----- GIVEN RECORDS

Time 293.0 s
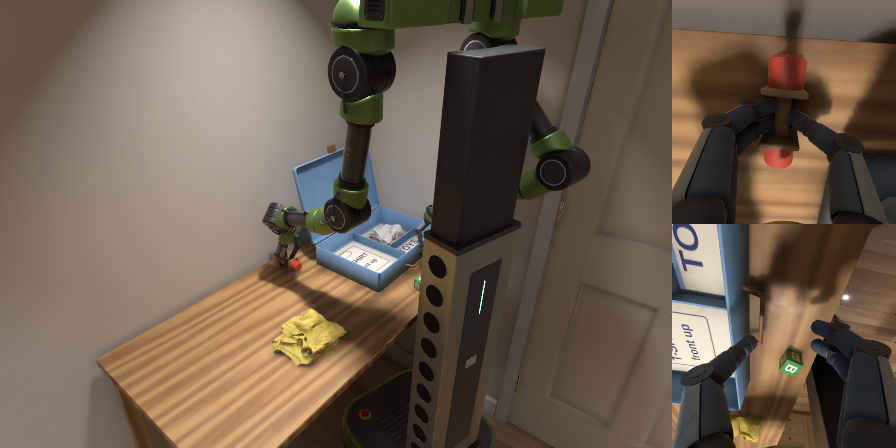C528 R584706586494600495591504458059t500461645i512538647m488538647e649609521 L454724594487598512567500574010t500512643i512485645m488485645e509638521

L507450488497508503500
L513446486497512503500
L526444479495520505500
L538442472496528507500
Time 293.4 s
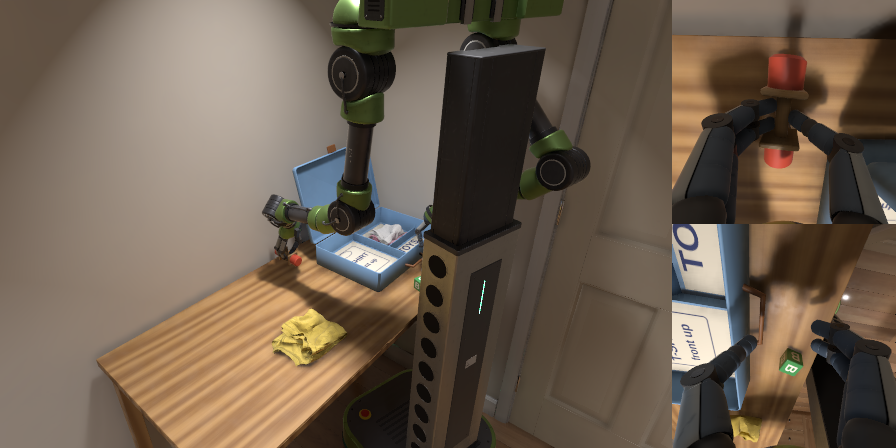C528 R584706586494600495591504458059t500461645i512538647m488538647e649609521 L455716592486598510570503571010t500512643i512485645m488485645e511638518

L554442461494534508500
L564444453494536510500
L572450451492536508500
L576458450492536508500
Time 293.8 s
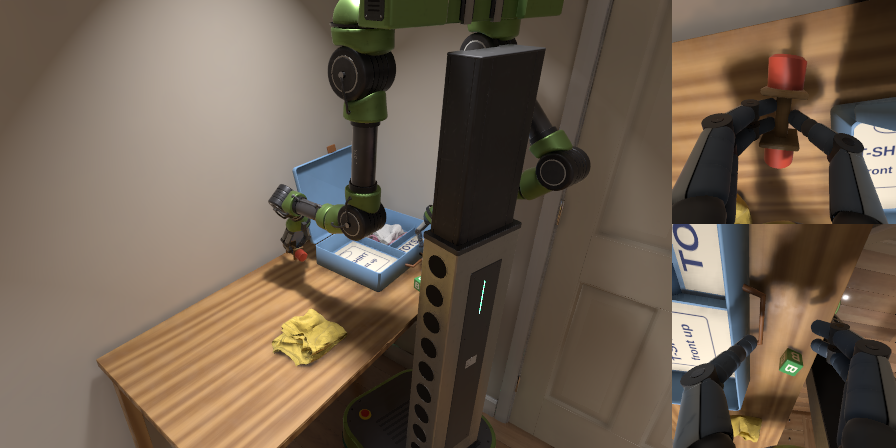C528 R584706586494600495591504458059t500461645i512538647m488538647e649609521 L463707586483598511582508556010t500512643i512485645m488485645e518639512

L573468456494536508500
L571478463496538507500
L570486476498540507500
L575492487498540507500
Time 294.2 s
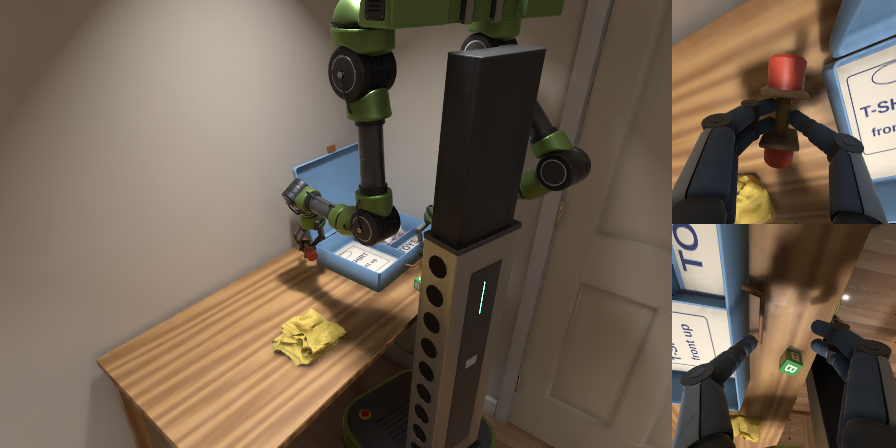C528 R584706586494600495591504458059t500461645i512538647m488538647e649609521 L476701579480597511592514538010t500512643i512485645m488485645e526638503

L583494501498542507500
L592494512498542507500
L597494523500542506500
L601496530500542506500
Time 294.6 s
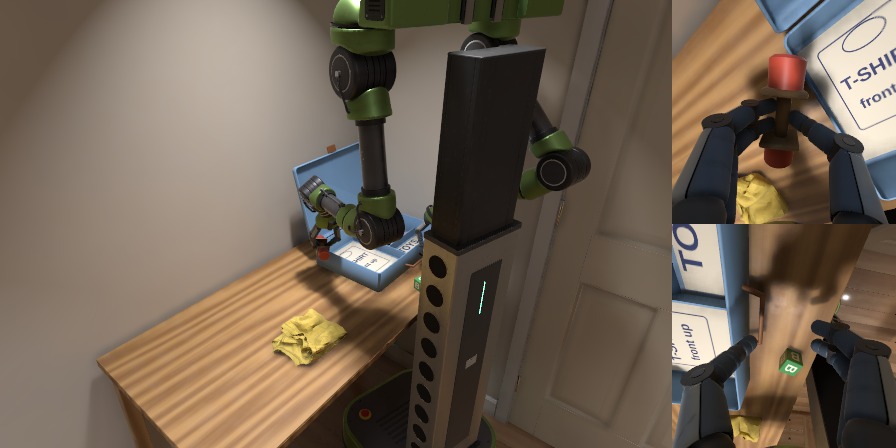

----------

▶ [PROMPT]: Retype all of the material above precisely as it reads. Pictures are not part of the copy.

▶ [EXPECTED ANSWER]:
Time 293.0 s
C528 R584706586494600495591504458059t500461645i512538647m488538647e649609521 L454724594487598512567500574010t500512643i512485645m488485645e509638521

L507450488497508503500
L513446486497512503500
L526444479495520505500
L538442472496528507500
Time 293.4 s
C528 R584706586494600495591504458059t500461645i512538647m488538647e649609521 L455716592486598510570503571010t500512643i512485645m488485645e511638518

L554442461494534508500
L564444453494536510500
L572450451492536508500
L576458450492536508500
Time 293.8 s
C528 R584706586494600495591504458059t500461645i512538647m488538647e649609521 L463707586483598511582508556010t500512643i512485645m488485645e518639512

L573468456494536508500
L571478463496538507500
L570486476498540507500
L575492487498540507500
Time 294.2 s
C528 R584706586494600495591504458059t500461645i512538647m488538647e649609521 L476701579480597511592514538010t500512643i512485645m488485645e526638503

L583494501498542507500
L592494512498542507500
L597494523500542506500
L601496530500542506500
Time 294.6 s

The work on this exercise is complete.